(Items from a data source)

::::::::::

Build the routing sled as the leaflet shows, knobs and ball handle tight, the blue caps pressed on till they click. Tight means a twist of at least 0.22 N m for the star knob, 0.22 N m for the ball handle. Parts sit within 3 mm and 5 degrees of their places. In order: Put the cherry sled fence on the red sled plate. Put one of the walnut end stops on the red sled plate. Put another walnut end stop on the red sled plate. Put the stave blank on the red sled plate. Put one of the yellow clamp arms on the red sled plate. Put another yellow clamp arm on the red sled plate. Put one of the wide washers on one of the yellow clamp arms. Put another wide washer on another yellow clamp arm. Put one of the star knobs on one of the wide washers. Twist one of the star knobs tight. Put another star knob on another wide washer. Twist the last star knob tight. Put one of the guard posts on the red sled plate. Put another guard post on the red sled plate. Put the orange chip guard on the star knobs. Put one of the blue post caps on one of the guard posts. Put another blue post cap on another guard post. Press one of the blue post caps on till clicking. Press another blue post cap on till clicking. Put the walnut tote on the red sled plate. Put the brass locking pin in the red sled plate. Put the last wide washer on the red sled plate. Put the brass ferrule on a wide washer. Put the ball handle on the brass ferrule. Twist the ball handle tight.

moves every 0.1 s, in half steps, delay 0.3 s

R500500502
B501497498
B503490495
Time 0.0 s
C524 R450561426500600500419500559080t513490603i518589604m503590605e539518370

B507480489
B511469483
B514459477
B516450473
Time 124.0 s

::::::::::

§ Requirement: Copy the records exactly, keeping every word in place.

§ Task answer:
Build the routing sled as the leaflet shows, knobs and ball handle tight, the blue caps pressed on till they click. Tight means a twist of at least 0.22 N m for the star knob, 0.22 N m for the ball handle. Parts sit within 3 mm and 5 degrees of their places. In order: Put the cherry sled fence on the red sled plate. Put one of the walnut end stops on the red sled plate. Put another walnut end stop on the red sled plate. Put the stave blank on the red sled plate. Put one of the yellow clamp arms on the red sled plate. Put another yellow clamp arm on the red sled plate. Put one of the wide washers on one of the yellow clamp arms. Put another wide washer on another yellow clamp arm. Put one of the star knobs on one of the wide washers. Twist one of the star knobs tight. Put another star knob on another wide washer. Twist the last star knob tight. Put one of the guard posts on the red sled plate. Put another guard post on the red sled plate. Put the orange chip guard on the star knobs. Put one of the blue post caps on one of the guard posts. Put another blue post cap on another guard post. Press one of the blue post caps on till clicking. Press another blue post cap on till clicking. Put the walnut tote on the red sled plate. Put the brass locking pin in the red sled plate. Put the last wide washer on the red sled plate. Put the brass ferrule on a wide washer. Put the ball handle on the brass ferrule. Twist the ball handle tight.

moves every 0.1 s, in half steps, delay 0.3 s

R500500502
B501497498
B503490495
Time 0.0 s
C524 R450561426500600500419500559080t513490603i518589604m503590605e539518370

B507480489
B511469483
B514459477
B516450473
Time 124.0 s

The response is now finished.